Outro perfil de vendas à China

Outro perfil de vendas à China

Florianópolis, 13.7.13 – Essa semana dois especialistas da Organização Mundial do Comércio (OMC) alertaram que a pauta de exportação do Brasil à China, principal parceiro comercial do país, é pobre. A falta de uma política comercial colocou, em poucos anos, o país no degrau mais baixo, ou seja, com venda de commodities e exportação de itens de menor valor agregado. Para o diretor de Relações Industriais da Federação das Indústrias de SC (Fiesc), Henry Quaresma, autor do livro Fator China, que aborda os negócios com o país asiático, a pauta de commodities àquele mercado é expressiva, mas há oportunidades de mudança. Segundo ele, o governo chinês está fortalecendo o mercado interno e os ricos do país querem comprar itens de luxo do exterior. Por isso, Quaresma acredita que empresas catarinenses que oferecem itens com alta tecnologia e design terão mais condições de competir no mercado chinês. Ele cita alimentos, equipamentos, móveis, confecções, software e metalurgia de precisão.

Uma bacia de R$ 300 milhões

O Complexo Portuário de Itajaí e Navegantes vai receber investimento de R$ 300 milhões para criar uma nova bacia de evolução, adequar o canal de acesso para navios maiores e continuar competitivo.

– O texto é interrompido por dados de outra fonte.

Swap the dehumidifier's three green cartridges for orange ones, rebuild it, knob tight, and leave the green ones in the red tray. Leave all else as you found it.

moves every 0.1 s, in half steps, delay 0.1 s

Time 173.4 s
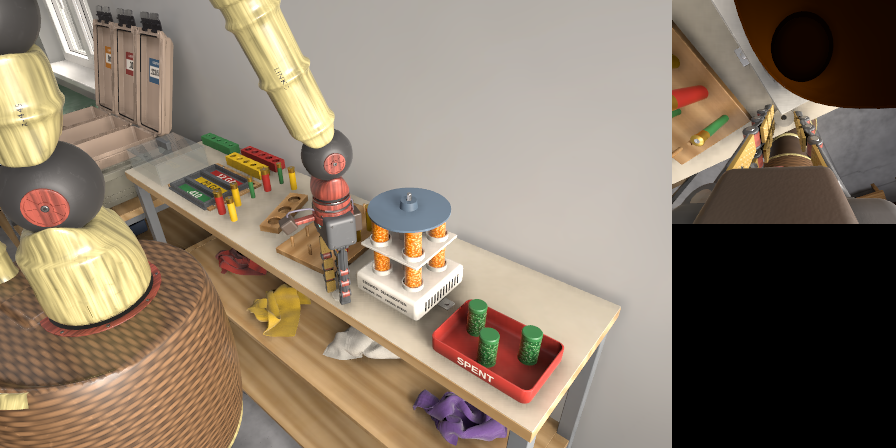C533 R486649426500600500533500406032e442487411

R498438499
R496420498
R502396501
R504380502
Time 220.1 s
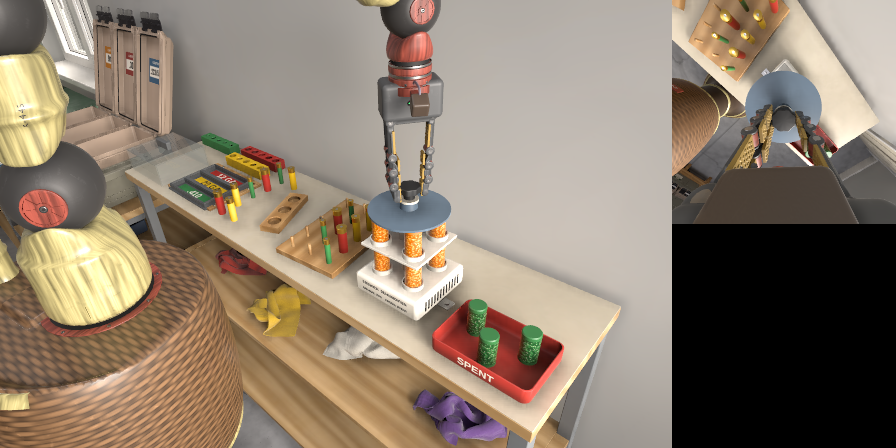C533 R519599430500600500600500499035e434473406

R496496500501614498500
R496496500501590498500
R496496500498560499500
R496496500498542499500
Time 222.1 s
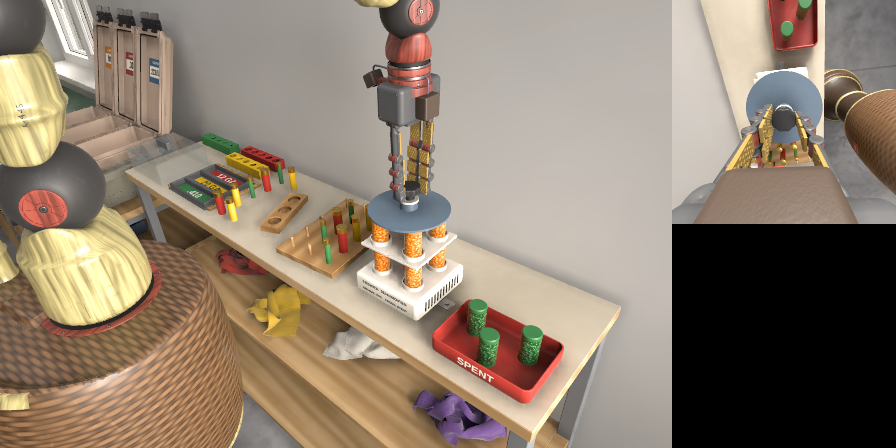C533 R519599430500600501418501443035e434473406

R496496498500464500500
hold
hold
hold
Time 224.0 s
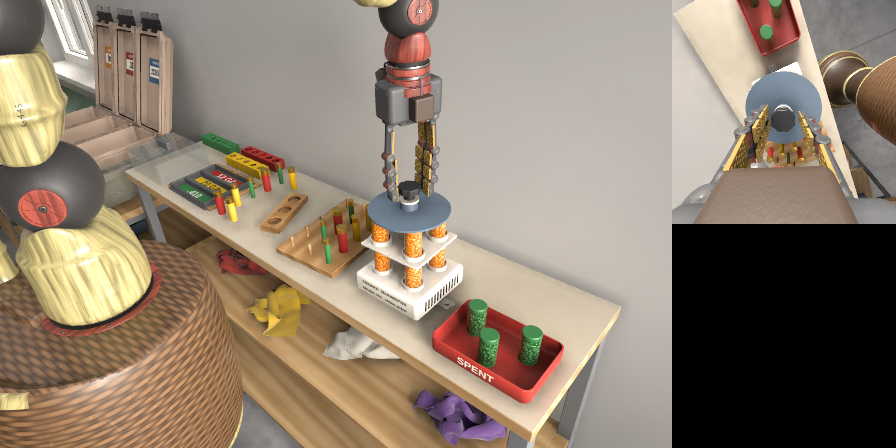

É que os armadores estão preferindo navios de 366 metros de comprimento ou mais. Os recursos virão dos governos federal e estadual. Dirigentes dos não medem esforços para que o projeto, que tem apoio especial do governador Raimundo Colombo, saia logo do papel.

Ao Japão

A BRF, dona das marcas Sadia e Perdigão, será a primeira empresa a exportar carne suína ao Japão. A companhia embarca o primeiro contêiner, domingo, com cortes da unidade de Campos Novos. A BRF foi a primeira a usar a autorização sanitária para carne suína de SC ao país asiático. No final do mês passado embarcou lote à embaixada por avião.

Porto de Itajaí

O embarque da BRF ao Japão será pelo terminal do complexo de Itajaí, operado pela APM. Segundo o diretor do Porto de Itajaí, Héder Cassiano Moritz, o otimismo com esse novo mercado também é grande. Vai aquecer mais a movimentação do complexo, que embarcou 60,4 mil contêineres até junho.

3 bilhões de dólares

Foi a receita do Brasil com as exportações de carne bovina no primeiro semestre do ano, 14,6% superior ao valor dos mesmos meses de 2012. A expectativa é alcançar mais de US$ 6 bilhões este ano.